***

На следующее утро, которое начиналось так же неспешно и умиротворенно, Дилана встревожил телефонный звонок. Это был Герман.

– Доброе утро, Дилан. Выставка вчера прошла на ура, должен признать, – с гордостью произнес он.

– Доброе. Да, все прошло хорошо, – без интереса ответила Дилан.

– Я хотел бы предложить Лилит сотрудничество. У меня нет ее номера, поэтому обращаюсь к тебе, – с энтузиазмом проговорил Герман.

– Я спрошу у нее, – сухо ответил Дилан и, не дожидаясь ответа, резко положил трубку, чем немало удивил собеседника.

– Доброе утро, милая, – с натянутой улыбкой произнес Дилан, входя в комнату, где Лилит неспешно пила кофе.

– Доброе утро, – ласково ответила она, одарив его нежным взглядом.

– Звонил Герман, предложил тебе с ним поработать… я против, – выпалил Дилан, избегая зрительного контакта.

– Хорошо, – смущенно ответила Лилит, чувствуя, как в воздухе сгущается напряжение.

Лилит весь день терзалась, не находя ответа, почему Дилан так противится ее работе в тандеме с Германом. Вечером, когда сумрак сгустился за окном, а в воздухе повисли ароматы готовившегося ужина, она решила нарушить тягостное молчание:

– Почему, – тихо прозвучал ее голос, хрупкий и полный невысказанной тревоги, – ты против, чтобы я работала с Германом?

Долгая пауза, казалось, растянулась в вечности. Лишь потрескивание дров в камине нарушало гнетущую тишину.

– Я ему не доверяю, – наконец прозвучал его ответ, сухой и отрывистый. – Я считаю, что тебе лучше работать одной. Так безопаснее.

– Я тебя услышала, – прошептала Лилит, и горечь непрошеной истины обожгла ей горло.

Между ними пролегла трещина, тонкая, как лезвие ножа, зыбкий лед недосказанности, сковавший их чувства. Хрупкое здание их любви, которое они строили с таким трепетом, кирпичик за кирпичиком, с такой надеждой и верой, зашаталось под натиском скрытых обид, разъедающей ревности и молчаливых упреков.

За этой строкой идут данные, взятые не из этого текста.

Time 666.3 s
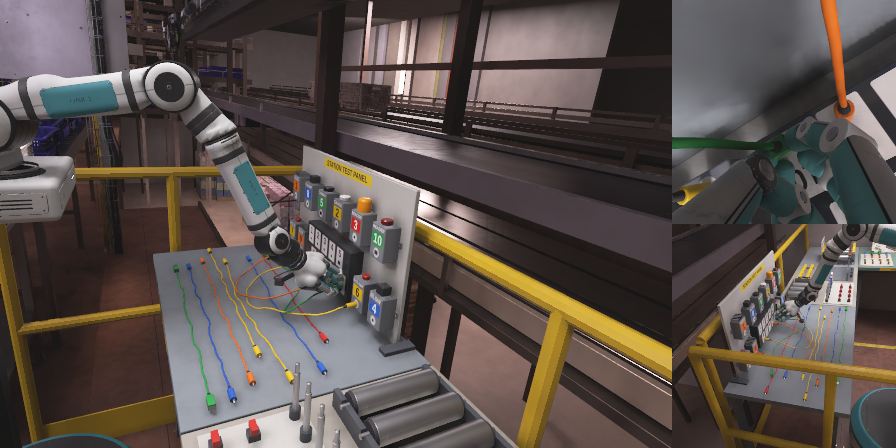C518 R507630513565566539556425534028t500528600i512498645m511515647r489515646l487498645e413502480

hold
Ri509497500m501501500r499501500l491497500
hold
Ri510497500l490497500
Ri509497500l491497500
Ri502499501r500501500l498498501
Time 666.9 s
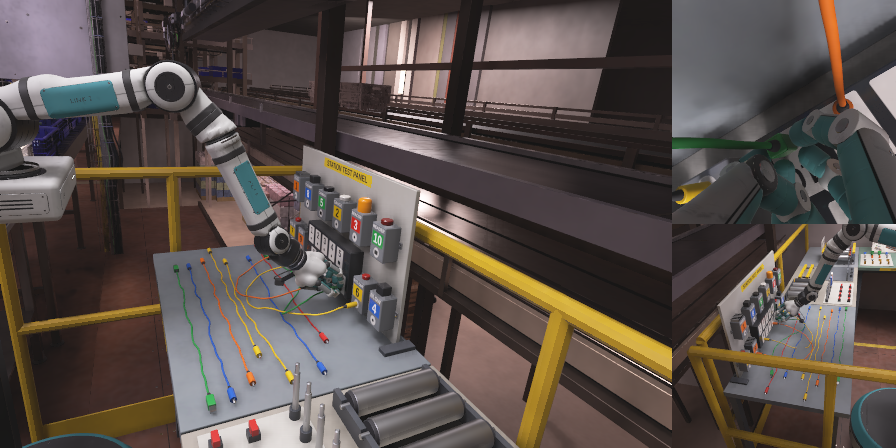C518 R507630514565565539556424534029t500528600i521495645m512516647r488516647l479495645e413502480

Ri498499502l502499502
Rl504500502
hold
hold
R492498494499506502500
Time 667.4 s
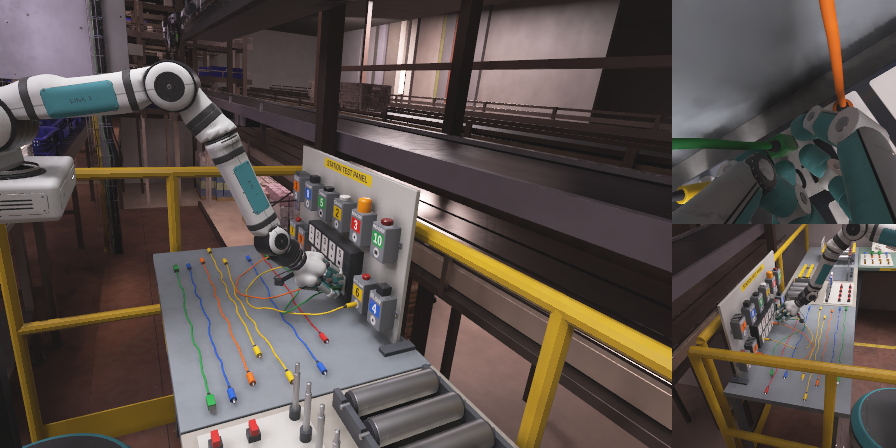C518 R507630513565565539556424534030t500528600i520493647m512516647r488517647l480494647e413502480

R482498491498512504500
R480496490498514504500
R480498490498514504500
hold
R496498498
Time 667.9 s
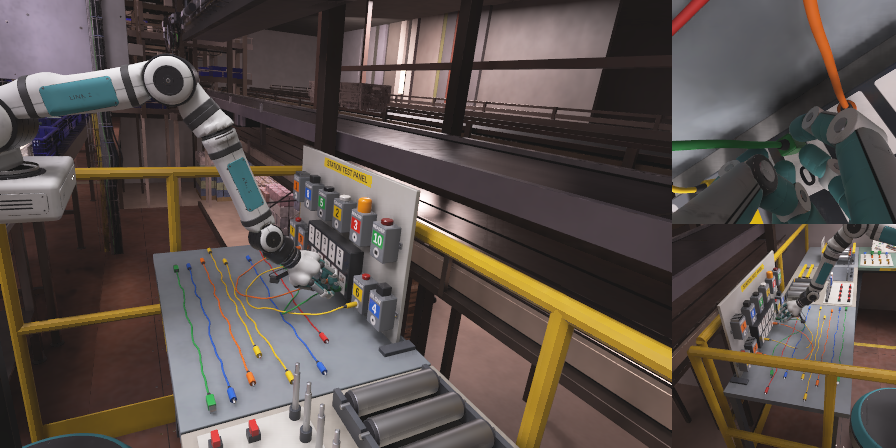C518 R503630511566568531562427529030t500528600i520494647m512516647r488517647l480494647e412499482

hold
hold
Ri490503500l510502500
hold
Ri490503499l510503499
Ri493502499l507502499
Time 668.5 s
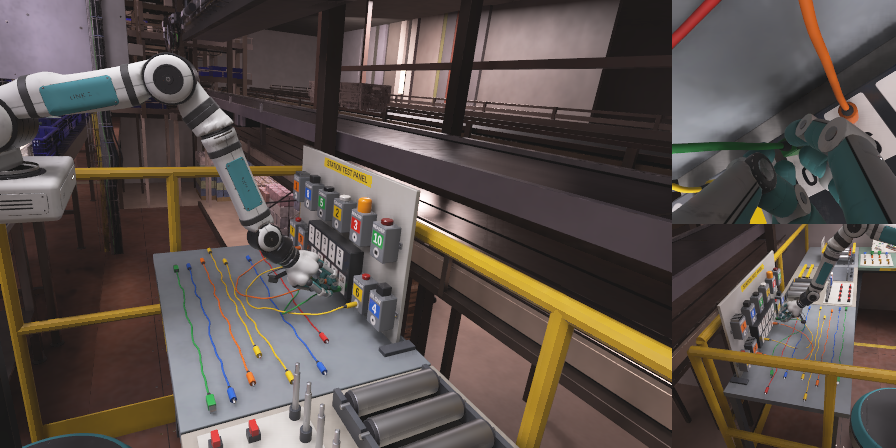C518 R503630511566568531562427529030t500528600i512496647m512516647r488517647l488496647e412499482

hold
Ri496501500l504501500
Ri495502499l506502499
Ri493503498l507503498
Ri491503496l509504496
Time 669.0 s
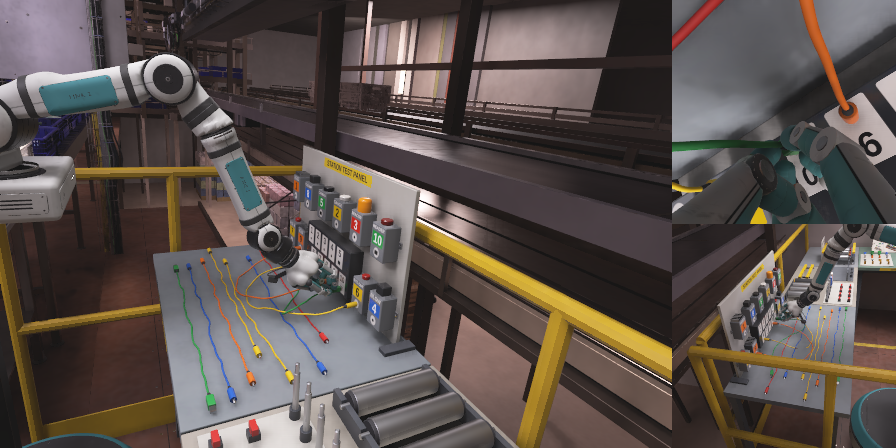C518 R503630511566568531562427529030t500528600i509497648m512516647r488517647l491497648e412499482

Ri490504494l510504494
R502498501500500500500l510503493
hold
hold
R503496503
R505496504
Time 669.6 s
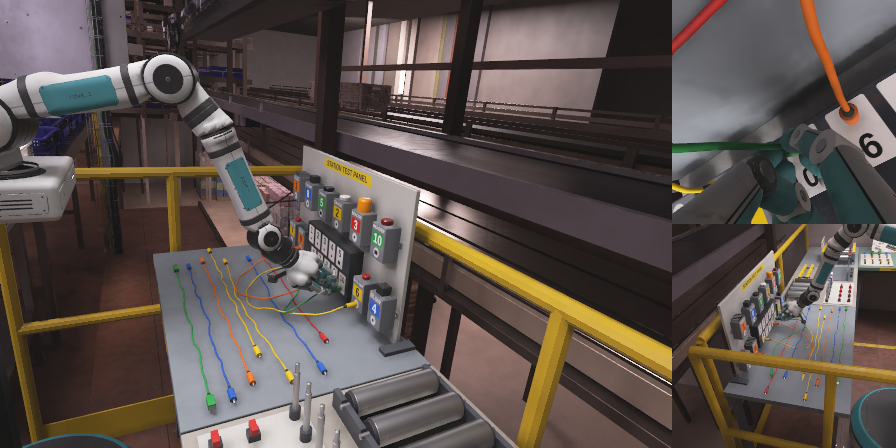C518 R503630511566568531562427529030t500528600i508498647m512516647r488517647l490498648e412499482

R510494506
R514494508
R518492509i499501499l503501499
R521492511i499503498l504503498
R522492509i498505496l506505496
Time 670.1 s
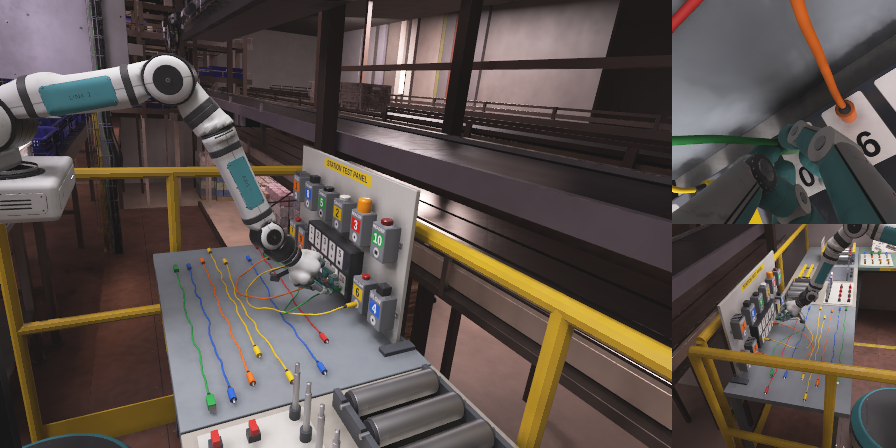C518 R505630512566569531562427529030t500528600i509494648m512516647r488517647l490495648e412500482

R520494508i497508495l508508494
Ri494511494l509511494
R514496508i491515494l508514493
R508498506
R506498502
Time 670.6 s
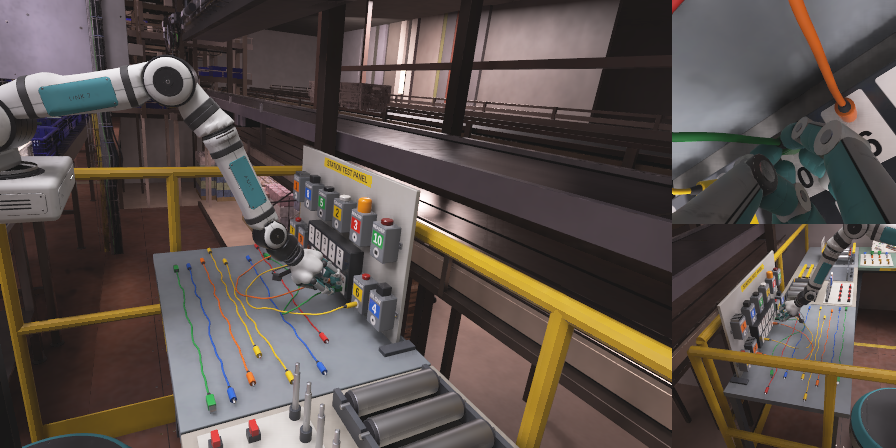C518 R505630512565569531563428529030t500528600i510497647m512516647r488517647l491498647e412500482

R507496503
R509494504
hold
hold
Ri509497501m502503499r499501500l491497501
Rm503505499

Несколько дней они, казалось, разучились говорить на одном языке, потеряли общий код. Каждое слово, каждое движение казались чужими, натянутыми, как струна, готовая вот-вот лопнуть. Но постепенно, словно после долгой и мучительной бури, сквозь темные тучи на горизонте пробился робкий луч света. Они сумели, собрав по осколкам, вернуть утраченную гармонию, вновь окутав свою обыденность легким флером романтической фантазии, вернувшись в мир волшебства и грез.


***

Выставка следовала за выставкой, и с каждой новой экспозицией Лилит все более купалась во всеобщем внимании. Кураторы, галеристы, коллекционеры – все мечтали о сотрудничестве с восходящей звездой. На ее вернисажах яблоку негде было упасть, в то время как об успехе Дилана нельзя было сказать того же. Любовь к Лилит переполняла его сердце, но с каждым днем жгучая зависть разъедала душу, превращаясь в кислоту.

Месяцы пролетали незаметно, и вот уже подходил к концу март, приближая долгожданный день рождения Лилит. Дилан, стремясь заглушить грызущую его зависть и доставить ей радость, заказал путешествие, надеясь, что ласковое солнце и шум прибоя помогут ей отдохнуть и набраться сил. Но так ли просто все было на самом деле?


***

Девятнадцатое марта, день, когда мир озарился ее рождением, наступил словно по волшебству, окутанный аурой предвкушения и радости. Они отправились в ее любимый ресторан, где Дилан одарил ее букетом благоухающих роз – алых, будто кровь, символизирующих страсть, и белых, как снег, в знак чистоты его чувств. Шелковые лепестки роз нежно ласкали ее кожу, источая пьянящий аромат. И, выждав подходящий момент, когда в воздухе разлилась атмосфера романтики и нежности, с торжественным видом Дилан вручил главный подарок – билет на экзотический остров. Лилит на мгновение ослепило счастье, словно яркий солнечный свет, но, увидев, что тур предназначен лишь на одного человека, ее лицо омрачилось тенью разочарования.